On Tuesday night, Iowa was called for Trump quickly. He topped Harris by more than 13 points or more than 220,000 votes.

For the pollster, this was likely what is called an outlier poll. All polls carry what’s known as a margin of error, a calculation that if the same survey were repeated at the same time with a similar sampling of voters, the results would be within a few percentage points 95 out of 100. But that means five other times, the results could be outside that range. Sometimes way outside.

Every political reporter, editor and pundit in the nation knows about outliers. Last Sunday, some even suggested the Iowa poll might be an outlier.

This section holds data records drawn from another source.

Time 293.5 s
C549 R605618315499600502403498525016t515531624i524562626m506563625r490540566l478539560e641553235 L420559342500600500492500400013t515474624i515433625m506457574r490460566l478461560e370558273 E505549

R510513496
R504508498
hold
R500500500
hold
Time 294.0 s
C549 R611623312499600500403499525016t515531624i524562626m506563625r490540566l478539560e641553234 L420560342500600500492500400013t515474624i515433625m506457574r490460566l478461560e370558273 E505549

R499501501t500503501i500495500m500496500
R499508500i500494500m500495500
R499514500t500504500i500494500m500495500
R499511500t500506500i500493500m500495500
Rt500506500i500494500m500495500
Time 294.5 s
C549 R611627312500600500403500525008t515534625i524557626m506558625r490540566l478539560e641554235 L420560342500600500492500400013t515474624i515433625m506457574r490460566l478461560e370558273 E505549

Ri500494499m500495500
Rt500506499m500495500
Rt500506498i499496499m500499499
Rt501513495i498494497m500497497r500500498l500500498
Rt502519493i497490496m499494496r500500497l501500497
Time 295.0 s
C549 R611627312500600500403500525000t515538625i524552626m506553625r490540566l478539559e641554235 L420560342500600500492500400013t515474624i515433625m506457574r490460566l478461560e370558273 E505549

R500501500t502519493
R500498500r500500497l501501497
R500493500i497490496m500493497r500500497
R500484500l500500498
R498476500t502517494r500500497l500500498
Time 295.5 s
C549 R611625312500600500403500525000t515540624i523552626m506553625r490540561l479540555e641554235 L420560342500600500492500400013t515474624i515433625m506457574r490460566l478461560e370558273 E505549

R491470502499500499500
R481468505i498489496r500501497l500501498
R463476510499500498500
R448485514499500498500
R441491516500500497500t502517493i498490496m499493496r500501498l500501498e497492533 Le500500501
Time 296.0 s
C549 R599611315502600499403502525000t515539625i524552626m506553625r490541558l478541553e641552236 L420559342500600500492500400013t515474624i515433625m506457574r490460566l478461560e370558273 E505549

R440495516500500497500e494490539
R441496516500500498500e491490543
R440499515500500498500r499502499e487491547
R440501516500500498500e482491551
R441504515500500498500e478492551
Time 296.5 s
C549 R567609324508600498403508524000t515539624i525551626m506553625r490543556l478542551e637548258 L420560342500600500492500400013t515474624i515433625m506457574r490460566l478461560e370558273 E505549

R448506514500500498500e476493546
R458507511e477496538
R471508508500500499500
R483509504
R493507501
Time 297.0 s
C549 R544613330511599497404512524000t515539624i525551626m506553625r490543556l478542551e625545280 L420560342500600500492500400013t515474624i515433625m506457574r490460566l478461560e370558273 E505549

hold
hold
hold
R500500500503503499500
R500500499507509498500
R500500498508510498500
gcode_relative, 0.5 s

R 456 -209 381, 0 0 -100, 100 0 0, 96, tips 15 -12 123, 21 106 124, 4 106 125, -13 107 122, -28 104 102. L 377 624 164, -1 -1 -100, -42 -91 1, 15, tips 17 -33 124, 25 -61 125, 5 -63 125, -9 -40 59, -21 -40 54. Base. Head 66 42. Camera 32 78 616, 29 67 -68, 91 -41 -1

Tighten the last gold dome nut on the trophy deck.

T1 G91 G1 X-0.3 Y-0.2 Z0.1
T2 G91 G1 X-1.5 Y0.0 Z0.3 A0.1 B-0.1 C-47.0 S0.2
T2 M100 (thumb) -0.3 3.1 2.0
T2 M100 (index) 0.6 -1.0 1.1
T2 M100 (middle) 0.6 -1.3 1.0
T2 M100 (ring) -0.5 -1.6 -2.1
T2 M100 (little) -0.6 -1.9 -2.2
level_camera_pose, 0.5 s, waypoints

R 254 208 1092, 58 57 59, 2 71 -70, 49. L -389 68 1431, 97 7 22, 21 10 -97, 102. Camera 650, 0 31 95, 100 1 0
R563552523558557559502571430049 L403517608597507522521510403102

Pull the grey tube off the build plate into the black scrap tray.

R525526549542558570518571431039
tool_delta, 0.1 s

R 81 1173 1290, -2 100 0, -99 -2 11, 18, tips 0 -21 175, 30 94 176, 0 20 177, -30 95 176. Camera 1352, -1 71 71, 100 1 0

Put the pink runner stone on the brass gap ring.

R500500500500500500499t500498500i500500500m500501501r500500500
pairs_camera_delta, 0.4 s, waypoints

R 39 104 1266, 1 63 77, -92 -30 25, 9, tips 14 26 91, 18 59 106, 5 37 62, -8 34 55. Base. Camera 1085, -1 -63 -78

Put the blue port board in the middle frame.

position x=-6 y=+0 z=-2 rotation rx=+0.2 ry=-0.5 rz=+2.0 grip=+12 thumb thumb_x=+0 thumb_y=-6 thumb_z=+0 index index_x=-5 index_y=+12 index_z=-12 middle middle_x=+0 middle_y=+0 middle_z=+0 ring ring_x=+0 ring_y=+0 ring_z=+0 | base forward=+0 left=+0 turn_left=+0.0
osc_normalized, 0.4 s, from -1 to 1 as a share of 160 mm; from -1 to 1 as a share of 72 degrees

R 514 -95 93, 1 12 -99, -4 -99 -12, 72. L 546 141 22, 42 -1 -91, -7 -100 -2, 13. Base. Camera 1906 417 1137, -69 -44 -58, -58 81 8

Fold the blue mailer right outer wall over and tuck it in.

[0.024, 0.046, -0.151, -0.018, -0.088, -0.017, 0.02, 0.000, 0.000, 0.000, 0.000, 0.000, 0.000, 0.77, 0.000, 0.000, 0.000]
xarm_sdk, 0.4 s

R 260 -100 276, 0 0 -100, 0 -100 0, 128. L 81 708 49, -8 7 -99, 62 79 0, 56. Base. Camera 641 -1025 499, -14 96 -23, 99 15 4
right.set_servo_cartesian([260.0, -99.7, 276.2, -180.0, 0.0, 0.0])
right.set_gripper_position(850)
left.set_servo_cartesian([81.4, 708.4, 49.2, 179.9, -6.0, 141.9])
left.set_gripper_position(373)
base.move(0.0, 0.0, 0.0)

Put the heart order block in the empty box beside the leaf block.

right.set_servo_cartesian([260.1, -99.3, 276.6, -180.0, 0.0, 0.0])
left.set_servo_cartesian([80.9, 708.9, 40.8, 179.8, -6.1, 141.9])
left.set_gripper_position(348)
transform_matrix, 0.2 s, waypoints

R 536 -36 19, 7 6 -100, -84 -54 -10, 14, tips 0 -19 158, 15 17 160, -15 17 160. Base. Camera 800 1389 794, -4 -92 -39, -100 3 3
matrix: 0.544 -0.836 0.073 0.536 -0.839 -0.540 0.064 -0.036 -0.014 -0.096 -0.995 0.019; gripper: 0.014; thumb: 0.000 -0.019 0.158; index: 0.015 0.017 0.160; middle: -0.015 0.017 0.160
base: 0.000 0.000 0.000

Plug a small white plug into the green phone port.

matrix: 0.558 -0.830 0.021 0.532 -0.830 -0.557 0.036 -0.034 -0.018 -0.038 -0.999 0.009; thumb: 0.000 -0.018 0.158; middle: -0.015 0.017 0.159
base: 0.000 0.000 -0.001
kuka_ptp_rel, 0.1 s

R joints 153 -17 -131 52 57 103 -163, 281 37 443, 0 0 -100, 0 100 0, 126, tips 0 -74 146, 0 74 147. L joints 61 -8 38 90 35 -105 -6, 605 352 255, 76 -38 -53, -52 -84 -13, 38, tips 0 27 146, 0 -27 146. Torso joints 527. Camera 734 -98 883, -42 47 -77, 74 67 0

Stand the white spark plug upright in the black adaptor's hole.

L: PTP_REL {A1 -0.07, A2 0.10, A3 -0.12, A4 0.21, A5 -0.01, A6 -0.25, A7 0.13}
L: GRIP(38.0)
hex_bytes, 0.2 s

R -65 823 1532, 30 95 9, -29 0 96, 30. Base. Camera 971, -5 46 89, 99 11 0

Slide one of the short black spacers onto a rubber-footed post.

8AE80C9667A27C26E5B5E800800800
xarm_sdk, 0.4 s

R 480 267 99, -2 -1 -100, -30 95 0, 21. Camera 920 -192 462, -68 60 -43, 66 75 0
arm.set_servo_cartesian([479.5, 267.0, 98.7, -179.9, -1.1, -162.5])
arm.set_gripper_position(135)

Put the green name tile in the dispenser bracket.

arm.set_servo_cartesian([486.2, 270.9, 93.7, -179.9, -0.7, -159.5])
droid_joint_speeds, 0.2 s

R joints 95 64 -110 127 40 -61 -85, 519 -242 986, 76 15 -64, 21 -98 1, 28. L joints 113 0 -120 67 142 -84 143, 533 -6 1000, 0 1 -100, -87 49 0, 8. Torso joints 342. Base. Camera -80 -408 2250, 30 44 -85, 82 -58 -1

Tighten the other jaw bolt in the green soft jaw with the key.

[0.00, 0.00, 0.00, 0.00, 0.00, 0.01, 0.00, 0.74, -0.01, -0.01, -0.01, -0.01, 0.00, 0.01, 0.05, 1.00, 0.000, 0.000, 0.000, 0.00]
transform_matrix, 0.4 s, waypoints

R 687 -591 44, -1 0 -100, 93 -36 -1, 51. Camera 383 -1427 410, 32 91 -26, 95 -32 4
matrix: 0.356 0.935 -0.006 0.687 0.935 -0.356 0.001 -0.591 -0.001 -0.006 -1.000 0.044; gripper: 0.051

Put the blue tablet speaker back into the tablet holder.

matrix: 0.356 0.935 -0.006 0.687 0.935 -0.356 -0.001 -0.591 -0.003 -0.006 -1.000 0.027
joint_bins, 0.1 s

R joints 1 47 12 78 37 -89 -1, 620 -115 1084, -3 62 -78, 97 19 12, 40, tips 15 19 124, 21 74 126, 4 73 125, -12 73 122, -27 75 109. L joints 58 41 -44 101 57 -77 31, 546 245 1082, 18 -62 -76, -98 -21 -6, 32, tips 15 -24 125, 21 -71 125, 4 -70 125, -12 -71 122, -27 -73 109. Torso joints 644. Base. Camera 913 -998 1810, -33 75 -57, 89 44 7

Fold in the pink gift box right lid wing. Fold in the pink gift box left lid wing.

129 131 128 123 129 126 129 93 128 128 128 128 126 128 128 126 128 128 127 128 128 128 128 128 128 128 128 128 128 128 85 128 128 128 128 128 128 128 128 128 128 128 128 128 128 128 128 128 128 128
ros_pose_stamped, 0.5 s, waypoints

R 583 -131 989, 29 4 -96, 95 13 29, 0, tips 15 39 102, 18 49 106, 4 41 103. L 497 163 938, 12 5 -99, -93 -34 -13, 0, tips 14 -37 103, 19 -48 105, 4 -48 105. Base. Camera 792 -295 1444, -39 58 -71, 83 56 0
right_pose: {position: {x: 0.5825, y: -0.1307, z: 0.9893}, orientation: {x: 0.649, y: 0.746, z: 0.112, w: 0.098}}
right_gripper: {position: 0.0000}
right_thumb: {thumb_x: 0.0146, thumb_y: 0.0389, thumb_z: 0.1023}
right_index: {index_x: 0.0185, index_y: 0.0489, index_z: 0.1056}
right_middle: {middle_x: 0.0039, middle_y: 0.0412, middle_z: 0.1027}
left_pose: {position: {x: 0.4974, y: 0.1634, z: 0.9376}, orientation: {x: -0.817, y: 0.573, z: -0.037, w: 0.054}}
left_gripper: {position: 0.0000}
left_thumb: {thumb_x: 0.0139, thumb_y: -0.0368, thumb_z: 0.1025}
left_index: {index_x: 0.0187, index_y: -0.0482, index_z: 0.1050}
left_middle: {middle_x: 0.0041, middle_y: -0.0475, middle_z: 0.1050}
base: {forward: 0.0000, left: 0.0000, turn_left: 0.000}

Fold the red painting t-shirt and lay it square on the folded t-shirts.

But many spent far more time talking about why the poll might be right and what would happen if it is, than explaining, based on common sense, why the poll was likely wrong.

What was happening was an inherent problem with interpreting polls called confirmation bias. The poll allowed reporters or pundits, who thought Harris would win or the race was close, to give the poll more credence because the results lined up with their beliefs.

There are good and bad polls, and it’s probably not fair to pick on one. Good polls can be important for campaigns trying to assess the public mood over key issues. They are valuable to news organizations for pointing out what issues concern their readers or viewers.

But much of that information gets short shrift in favor of the head to head or “horse race” numbers. All the polls showed inflation and the economy were a major concern, but there was less in-depth coverage of the two candidates’ positions in the closing weeks than comparisons of the various Trump vs. Harris numbers.

If the national news organizations really want to make their coverage more meaningful, here’s an idea: Skip the horse-race numbers in the two weeks before the election because we’re going to find out the real results soon, anyway. Send more reporters into the field to talk to voters and listen to what they say. Poll on what voters wish they knew more about the two candidates, and report whether their policies or track records align.

People who really want to see horse race polls will find them elsewhere, and most of them already know how they’re going to vote.